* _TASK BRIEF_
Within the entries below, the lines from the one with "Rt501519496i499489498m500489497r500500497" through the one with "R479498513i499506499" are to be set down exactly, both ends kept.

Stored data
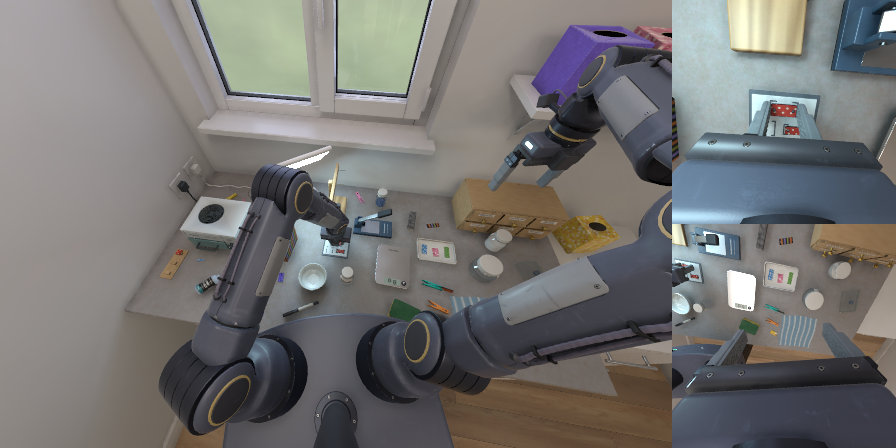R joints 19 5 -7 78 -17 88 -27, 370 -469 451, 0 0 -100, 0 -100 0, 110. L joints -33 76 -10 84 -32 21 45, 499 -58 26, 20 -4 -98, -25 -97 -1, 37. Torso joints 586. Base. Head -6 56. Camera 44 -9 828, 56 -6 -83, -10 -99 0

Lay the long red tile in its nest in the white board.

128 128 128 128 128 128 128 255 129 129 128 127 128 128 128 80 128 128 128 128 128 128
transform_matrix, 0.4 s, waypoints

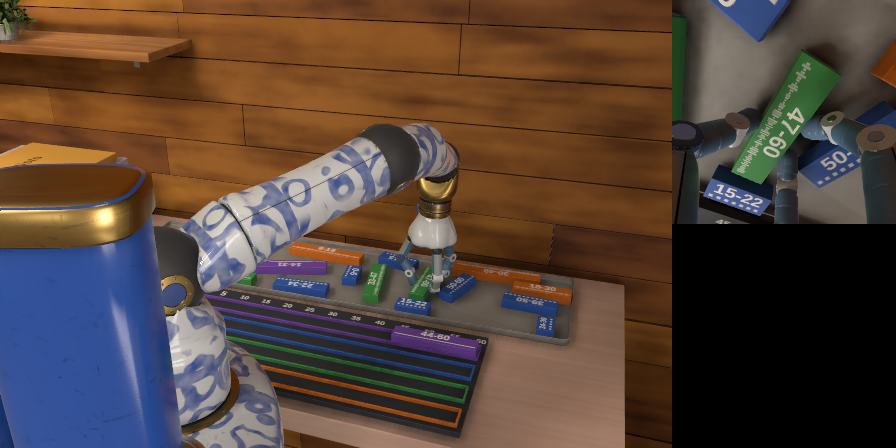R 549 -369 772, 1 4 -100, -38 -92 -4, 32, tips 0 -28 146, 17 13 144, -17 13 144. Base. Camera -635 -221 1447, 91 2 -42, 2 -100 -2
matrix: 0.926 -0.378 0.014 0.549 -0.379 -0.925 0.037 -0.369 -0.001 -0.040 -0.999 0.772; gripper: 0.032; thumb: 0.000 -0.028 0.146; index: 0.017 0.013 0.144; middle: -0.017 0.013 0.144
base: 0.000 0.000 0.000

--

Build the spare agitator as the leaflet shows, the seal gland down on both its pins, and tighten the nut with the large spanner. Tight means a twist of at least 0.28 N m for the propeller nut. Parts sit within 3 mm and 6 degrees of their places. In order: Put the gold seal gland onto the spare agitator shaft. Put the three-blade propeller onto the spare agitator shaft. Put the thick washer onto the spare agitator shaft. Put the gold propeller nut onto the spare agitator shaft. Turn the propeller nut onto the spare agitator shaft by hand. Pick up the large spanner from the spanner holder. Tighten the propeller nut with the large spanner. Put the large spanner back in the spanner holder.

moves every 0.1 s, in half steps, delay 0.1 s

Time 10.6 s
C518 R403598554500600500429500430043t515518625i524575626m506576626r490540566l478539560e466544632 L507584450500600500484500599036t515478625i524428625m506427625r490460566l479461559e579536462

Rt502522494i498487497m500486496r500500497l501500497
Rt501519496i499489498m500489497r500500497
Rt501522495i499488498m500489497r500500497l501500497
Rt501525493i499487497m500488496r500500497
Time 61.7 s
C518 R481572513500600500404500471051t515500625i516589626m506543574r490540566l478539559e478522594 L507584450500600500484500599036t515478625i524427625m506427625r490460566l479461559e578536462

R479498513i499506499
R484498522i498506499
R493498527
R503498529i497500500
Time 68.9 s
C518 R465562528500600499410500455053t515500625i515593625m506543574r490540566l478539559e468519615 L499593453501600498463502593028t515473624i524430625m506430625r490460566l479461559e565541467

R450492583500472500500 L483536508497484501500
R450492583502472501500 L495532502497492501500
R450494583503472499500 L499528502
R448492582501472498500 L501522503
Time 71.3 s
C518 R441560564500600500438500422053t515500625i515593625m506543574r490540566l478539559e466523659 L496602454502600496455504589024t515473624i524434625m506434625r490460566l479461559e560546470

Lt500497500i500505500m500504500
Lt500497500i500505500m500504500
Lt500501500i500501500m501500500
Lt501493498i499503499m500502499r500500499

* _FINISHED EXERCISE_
Rt501519496i499489498m500489497r500500497
Rt501522495i499488498m500489497r500500497l501500497
Rt501525493i499487497m500488496r500500497
Time 61.7 s
C518 R481572513500600500404500471051t515500625i516589626m506543574r490540566l478539559e478522594 L507584450500600500484500599036t515478625i524427625m506427625r490460566l479461559e578536462

R479498513i499506499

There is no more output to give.